He huffed a quiet, gravelly laugh. "You're not gonna let something as little as being a different species get in our way, are you?"

"It is an obstacle that I would prefer not to surmount."

"What? No scientific curiosity?" He wet his bottom lip, gaze dipping in a lazy perusal of her. "I know I'm definitely curious." He leaned forward, voice deepening as he said, "Let's, you and me, do a little experiment, Commander."

She ignored the sudden warmth skittering across her skin at the naked want in his gaze. "Your theory assumes that I am interested in a sexual exploration with a human," she replied coolly, "and that I would do so with you. You are, of course, in error."

"Am I now?" He settled back in his chair, interlocking his fingers and resting the back of his head in his hands. "What part am I wrong about?"

She bristled at his persistence. "I have no desire to experience sexual intercourse with a member of your species."

He sucked the insides of his cheeks, appearing to give her statement serious consideration. "So," he said after a beat, "that means if you were interested in sex with a human, I'd be your man."

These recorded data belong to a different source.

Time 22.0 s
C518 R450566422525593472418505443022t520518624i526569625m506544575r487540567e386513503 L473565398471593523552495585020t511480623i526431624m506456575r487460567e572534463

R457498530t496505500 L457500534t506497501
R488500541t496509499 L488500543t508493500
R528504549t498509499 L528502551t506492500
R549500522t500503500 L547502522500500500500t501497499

She stood. "This discussion is illogical." She refused to be subjected to these overtures any longer. She cared even less for her absurd physiological response to them—a minuscule rise in body temperature, an infinitesimal increase in heart rate. Meditation was in order.

He grabbed her arm as she attempted to make her way past him. "Hey, now. Don't leave when things were just starting to get interesting. I can be a good boy."

She glared down at him, but her automatic rejection bled away from her as a third, unwelcome revelation lanced through her thoughts. How had she not seen it before? That from the moment he arrived, when Tucker leered at her, ogled her, it lacked the self-loathing other humans had when they found themselves attracted to her, a filthy alien. He, instead, saw nothing but an alluring female, no matter the color of her blood. And she found that agreeable.

No, that was wrong. She couldn't. She didn't.

"Let go of me," she demanded.

He searched her with unnerving intensity, the smirk gone, and for an alarming breath, she was tempted to place her fingertips at the psi points on his temple, his cheek and jaw. She wanted to know why. Why was he different?

He blinked and the moment was broken. Back was a familiar smug grin as he released her. "You know where to find me if you change your mind." He winked.

"I can assure you that I won't."

He snorted in disbelief. "All right." He turned his attention back to his meal in silent dismissal.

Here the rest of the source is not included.